É curioso, mas a verdade é que a grande maioria das mulheres que se queixa e contacta a Associação, apenas quer um pedido de desculpas. Apenas quer aquele reconhecimento de que alguém errou, e não as tratou bem. Esse pedido de desculpas nunca acontece. E aí sim, decidem partir para queixas formais, tribunais, etc. Porque quando nos sentimos injustiçadas, precisamos de continuar a procurar quem nos ouça. Alguém que reconheça a violência que foi feita contra nós e de alguma forma responsabilize quem tem de ser responsabilizado. Faz parte do sarar dessas feridas e de se poder iniciar finalmente o processo de cura.
Hoje trago-vos a voz de 4 mulheres que não descansaram até serem ouvidas. E quem (finalmente) as ouviu foi o Tribunal Europeu de Direitos Humanos. As suas histórias são parecidas com as tantas, tantas outras que andam aí. De violência no parto e falta de escolhas. Podia ser a história da Carina, da Laura, da Susana, etc, etc, etc, as histórias são mais que muitas….
Estas são as histórias da Anna, da Šárka, da Alexandra e da Yevgeniya. As mulheres que fizeram jurisprudência no Tribunal Europeu dos Direitos Humanos.
Em 2010, Anna Ternovszky queixou-se do seu país, a Hungria, ao Tribunal Europeu dos Direitos Humanos, num caso sem precedentes relativamente ao direito da mulher de escolher as circunstâncias em que dá à luz. Esta foi a primeira vez que o Tribunal levou em consideração um caso que tivesse a ver com o parto, e o impacto deste julgamento ainda hoje se faz sentir, pois demonstra como é que, em termos práticos, os meandros dos Direitos Humanos Internacionais podem ser usados para fortalecer, clarificar e proteger os Direitos no Parto. Sendo pioneiro, encorajou outros casos nos anos seguintes. No momento da queixa feita ao Tribunal Europeu dos Direitos Humanos, Anna Ternovszky estava grávida e pretendia dar à luz em casa, e não num hospital ou casa de parto. Contudo, tendo em vista o disposto no n.º 2 do artigo 101.º do Decreto do Governo n. 218/1999 (XII.28.), na lei Húngara, qualquer profissional de saúde que prestasse assistência a um parto domiciliar corria o risco de condenação por infração regulatória e, na verdade, pelo menos uma dessas acusações havia ocorrido nos últimos anos, com a prisão da parteira Agnés Gereb. Na opinião de Anna Ternovszky, embora não existisse uma legislação abrangente sobre o nascimento domiciliar na Hungria, esta disposição efetivamente desencorajava os profissionais de saúde de atender as mulheres e casais que desejavam parir em casa.

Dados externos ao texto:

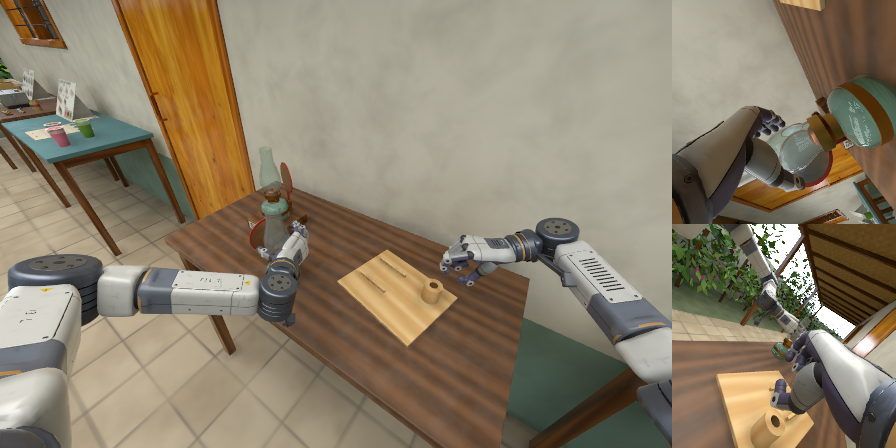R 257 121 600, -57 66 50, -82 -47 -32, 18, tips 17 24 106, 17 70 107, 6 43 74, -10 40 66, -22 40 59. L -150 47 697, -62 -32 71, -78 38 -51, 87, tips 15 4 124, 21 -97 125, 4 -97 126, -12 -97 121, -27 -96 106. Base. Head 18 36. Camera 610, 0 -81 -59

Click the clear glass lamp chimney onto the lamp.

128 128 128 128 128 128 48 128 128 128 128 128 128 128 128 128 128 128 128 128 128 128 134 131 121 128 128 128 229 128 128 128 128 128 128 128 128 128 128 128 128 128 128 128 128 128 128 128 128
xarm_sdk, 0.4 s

O Tribunal Europeu dos Direitos Humanos decretou que as mulheres tinham o direito de escolher dar à luz em casa, e que o Estado era obrigado a assegurar que os profissionais que as atendiam o pudessem fazer sem medo de sanções criminais, civis ou disciplinares:
“O Tribunal considera que, quando as escolhas relacionadas com o exercício do direito ao respeito da vida privada ocorrem numa área legalmente regulamentada, o Estado deve proporcionar uma proteção jurídica adequada ao direito no regime regulamentar, nomeadamente assegurando que a lei seja acessível e previsível, permitindo aos indivíduos regularem a sua conduta em conformidade. É verdade que, a este respeito, o Estado tem uma ampla margem de apreciação; no entanto, o regulamento deve garantir um equilíbrio adequado entre os interesses da sociedade e o direito em jogo. No contexto do nascimento domiciliar, considerado como uma questão de escolha pessoal da mãe, isso implica que a mãe tem direito a um ambiente legal e institucional que permita a sua escolha, exceto quando outros direitos tornam necessária a sua restrição.”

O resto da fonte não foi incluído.